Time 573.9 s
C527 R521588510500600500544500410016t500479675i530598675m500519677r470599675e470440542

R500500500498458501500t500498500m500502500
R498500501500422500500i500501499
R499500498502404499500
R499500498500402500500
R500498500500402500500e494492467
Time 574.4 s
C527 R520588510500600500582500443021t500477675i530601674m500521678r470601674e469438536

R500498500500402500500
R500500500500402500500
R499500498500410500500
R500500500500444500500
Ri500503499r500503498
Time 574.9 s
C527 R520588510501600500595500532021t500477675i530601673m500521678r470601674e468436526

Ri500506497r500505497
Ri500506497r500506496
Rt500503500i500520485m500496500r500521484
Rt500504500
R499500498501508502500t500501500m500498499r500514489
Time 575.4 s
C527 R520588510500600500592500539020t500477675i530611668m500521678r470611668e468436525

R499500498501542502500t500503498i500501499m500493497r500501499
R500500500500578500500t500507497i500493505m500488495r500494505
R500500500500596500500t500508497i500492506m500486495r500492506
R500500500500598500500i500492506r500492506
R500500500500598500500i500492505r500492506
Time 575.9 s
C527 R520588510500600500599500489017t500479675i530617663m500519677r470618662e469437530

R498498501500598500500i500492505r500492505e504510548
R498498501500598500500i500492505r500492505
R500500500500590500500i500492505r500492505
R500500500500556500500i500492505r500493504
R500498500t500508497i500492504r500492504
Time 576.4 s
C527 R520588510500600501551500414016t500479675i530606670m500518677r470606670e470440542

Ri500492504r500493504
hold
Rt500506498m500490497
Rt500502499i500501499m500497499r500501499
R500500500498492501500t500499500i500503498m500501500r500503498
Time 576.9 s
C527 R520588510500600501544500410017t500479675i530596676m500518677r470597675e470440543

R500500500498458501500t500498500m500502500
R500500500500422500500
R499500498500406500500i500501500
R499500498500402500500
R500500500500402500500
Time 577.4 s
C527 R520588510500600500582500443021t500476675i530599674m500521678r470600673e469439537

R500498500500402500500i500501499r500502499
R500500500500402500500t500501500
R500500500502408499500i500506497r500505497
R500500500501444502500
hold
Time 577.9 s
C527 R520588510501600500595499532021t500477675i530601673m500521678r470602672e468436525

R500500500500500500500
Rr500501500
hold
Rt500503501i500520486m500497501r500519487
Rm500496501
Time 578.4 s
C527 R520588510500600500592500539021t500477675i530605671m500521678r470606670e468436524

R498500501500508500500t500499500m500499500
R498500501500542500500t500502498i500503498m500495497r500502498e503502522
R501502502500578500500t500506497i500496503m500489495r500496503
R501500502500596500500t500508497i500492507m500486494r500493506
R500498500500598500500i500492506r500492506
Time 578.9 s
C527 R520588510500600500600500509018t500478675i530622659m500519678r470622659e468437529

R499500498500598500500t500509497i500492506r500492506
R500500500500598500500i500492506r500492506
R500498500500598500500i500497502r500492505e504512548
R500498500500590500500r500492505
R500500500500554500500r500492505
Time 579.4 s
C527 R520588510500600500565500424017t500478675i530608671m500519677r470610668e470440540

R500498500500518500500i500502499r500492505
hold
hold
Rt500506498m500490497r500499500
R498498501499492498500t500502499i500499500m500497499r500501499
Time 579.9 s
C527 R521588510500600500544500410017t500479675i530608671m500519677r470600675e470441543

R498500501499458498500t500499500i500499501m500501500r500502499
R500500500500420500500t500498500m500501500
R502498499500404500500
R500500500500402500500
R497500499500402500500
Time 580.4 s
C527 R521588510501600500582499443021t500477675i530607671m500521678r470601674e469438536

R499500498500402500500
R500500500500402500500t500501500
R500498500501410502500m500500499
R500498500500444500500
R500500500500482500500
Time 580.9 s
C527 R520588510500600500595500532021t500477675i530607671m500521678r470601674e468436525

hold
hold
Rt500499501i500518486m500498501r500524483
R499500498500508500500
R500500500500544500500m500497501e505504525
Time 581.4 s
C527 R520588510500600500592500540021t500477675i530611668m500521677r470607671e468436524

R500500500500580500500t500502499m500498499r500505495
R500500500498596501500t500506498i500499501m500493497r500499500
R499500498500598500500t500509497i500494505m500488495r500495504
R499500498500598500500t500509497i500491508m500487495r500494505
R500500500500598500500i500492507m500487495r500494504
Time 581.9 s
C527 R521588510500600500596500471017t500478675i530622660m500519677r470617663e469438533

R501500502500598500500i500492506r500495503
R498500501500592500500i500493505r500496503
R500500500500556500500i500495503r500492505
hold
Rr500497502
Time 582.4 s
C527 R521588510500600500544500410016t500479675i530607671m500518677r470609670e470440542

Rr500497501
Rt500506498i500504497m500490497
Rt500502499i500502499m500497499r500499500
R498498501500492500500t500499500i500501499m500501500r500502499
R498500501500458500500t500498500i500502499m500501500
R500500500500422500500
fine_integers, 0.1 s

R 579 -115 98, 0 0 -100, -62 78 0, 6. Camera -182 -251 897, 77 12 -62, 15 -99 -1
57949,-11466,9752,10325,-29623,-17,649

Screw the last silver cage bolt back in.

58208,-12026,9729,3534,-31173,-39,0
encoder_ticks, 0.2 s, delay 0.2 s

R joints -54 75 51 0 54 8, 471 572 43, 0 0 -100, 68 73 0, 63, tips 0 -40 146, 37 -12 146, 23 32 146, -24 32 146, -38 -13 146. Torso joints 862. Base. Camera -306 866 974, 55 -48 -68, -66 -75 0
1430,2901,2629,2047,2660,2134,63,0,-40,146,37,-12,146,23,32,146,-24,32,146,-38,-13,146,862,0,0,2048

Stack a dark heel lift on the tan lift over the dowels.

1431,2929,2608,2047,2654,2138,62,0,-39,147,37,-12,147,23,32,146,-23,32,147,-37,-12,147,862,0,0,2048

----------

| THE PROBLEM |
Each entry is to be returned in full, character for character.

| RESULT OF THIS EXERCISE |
Time 573.9 s
C527 R521588510500600500544500410016t500479675i530598675m500519677r470599675e470440542

R500500500498458501500t500498500m500502500
R498500501500422500500i500501499
R499500498502404499500
R499500498500402500500
R500498500500402500500e494492467
Time 574.4 s
C527 R520588510500600500582500443021t500477675i530601674m500521678r470601674e469438536

R500498500500402500500
R500500500500402500500
R499500498500410500500
R500500500500444500500
Ri500503499r500503498
Time 574.9 s
C527 R520588510501600500595500532021t500477675i530601673m500521678r470601674e468436526

Ri500506497r500505497
Ri500506497r500506496
Rt500503500i500520485m500496500r500521484
Rt500504500
R499500498501508502500t500501500m500498499r500514489
Time 575.4 s
C527 R520588510500600500592500539020t500477675i530611668m500521678r470611668e468436525

R499500498501542502500t500503498i500501499m500493497r500501499
R500500500500578500500t500507497i500493505m500488495r500494505
R500500500500596500500t500508497i500492506m500486495r500492506
R500500500500598500500i500492506r500492506
R500500500500598500500i500492505r500492506
Time 575.9 s
C527 R520588510500600500599500489017t500479675i530617663m500519677r470618662e469437530

R498498501500598500500i500492505r500492505e504510548
R498498501500598500500i500492505r500492505
R500500500500590500500i500492505r500492505
R500500500500556500500i500492505r500493504
R500498500t500508497i500492504r500492504
Time 576.4 s
C527 R520588510500600501551500414016t500479675i530606670m500518677r470606670e470440542

Ri500492504r500493504
hold
Rt500506498m500490497
Rt500502499i500501499m500497499r500501499
R500500500498492501500t500499500i500503498m500501500r500503498
Time 576.9 s
C527 R520588510500600501544500410017t500479675i530596676m500518677r470597675e470440543

R500500500498458501500t500498500m500502500
R500500500500422500500
R499500498500406500500i500501500
R499500498500402500500
R500500500500402500500
Time 577.4 s
C527 R520588510500600500582500443021t500476675i530599674m500521678r470600673e469439537

R500498500500402500500i500501499r500502499
R500500500500402500500t500501500
R500500500502408499500i500506497r500505497
R500500500501444502500
hold
Time 577.9 s
C527 R520588510501600500595499532021t500477675i530601673m500521678r470602672e468436525

R500500500500500500500
Rr500501500
hold
Rt500503501i500520486m500497501r500519487
Rm500496501
Time 578.4 s
C527 R520588510500600500592500539021t500477675i530605671m500521678r470606670e468436524

R498500501500508500500t500499500m500499500
R498500501500542500500t500502498i500503498m500495497r500502498e503502522
R501502502500578500500t500506497i500496503m500489495r500496503
R501500502500596500500t500508497i500492507m500486494r500493506
R500498500500598500500i500492506r500492506
Time 578.9 s
C527 R520588510500600500600500509018t500478675i530622659m500519678r470622659e468437529

R499500498500598500500t500509497i500492506r500492506
R500500500500598500500i500492506r500492506
R500498500500598500500i500497502r500492505e504512548
R500498500500590500500r500492505
R500500500500554500500r500492505
Time 579.4 s
C527 R520588510500600500565500424017t500478675i530608671m500519677r470610668e470440540

R500498500500518500500i500502499r500492505
hold
hold
Rt500506498m500490497r500499500
R498498501499492498500t500502499i500499500m500497499r500501499
Time 579.9 s
C527 R521588510500600500544500410017t500479675i530608671m500519677r470600675e470441543

R498500501499458498500t500499500i500499501m500501500r500502499
R500500500500420500500t500498500m500501500
R502498499500404500500
R500500500500402500500
R497500499500402500500
Time 580.4 s
C527 R521588510501600500582499443021t500477675i530607671m500521678r470601674e469438536

R499500498500402500500
R500500500500402500500t500501500
R500498500501410502500m500500499
R500498500500444500500
R500500500500482500500
Time 580.9 s
C527 R520588510500600500595500532021t500477675i530607671m500521678r470601674e468436525

hold
hold
Rt500499501i500518486m500498501r500524483
R499500498500508500500
R500500500500544500500m500497501e505504525
Time 581.4 s
C527 R520588510500600500592500540021t500477675i530611668m500521677r470607671e468436524

R500500500500580500500t500502499m500498499r500505495
R500500500498596501500t500506498i500499501m500493497r500499500
R499500498500598500500t500509497i500494505m500488495r500495504
R499500498500598500500t500509497i500491508m500487495r500494505
R500500500500598500500i500492507m500487495r500494504
Time 581.9 s
C527 R521588510500600500596500471017t500478675i530622660m500519677r470617663e469438533

R501500502500598500500i500492506r500495503
R498500501500592500500i500493505r500496503
R500500500500556500500i500495503r500492505
hold
Rr500497502
Time 582.4 s
C527 R521588510500600500544500410016t500479675i530607671m500518677r470609670e470440542

Rr500497501
Rt500506498i500504497m500490497
Rt500502499i500502499m500497499r500499500
R498498501500492500500t500499500i500501499m500501500r500502499
R498500501500458500500t500498500i500502499m500501500
R500500500500422500500
fine_integers, 0.1 s

R 579 -115 98, 0 0 -100, -62 78 0, 6. Camera -182 -251 897, 77 12 -62, 15 -99 -1
57949,-11466,9752,10325,-29623,-17,649

Screw the last silver cage bolt back in.

58208,-12026,9729,3534,-31173,-39,0
encoder_ticks, 0.2 s, delay 0.2 s

R joints -54 75 51 0 54 8, 471 572 43, 0 0 -100, 68 73 0, 63, tips 0 -40 146, 37 -12 146, 23 32 146, -24 32 146, -38 -13 146. Torso joints 862. Base. Camera -306 866 974, 55 -48 -68, -66 -75 0
1430,2901,2629,2047,2660,2134,63,0,-40,146,37,-12,146,23,32,146,-24,32,146,-38,-13,146,862,0,0,2048

Stack a dark heel lift on the tan lift over the dowels.

1431,2929,2608,2047,2654,2138,62,0,-39,147,37,-12,147,23,32,146,-23,32,147,-37,-12,147,862,0,0,2048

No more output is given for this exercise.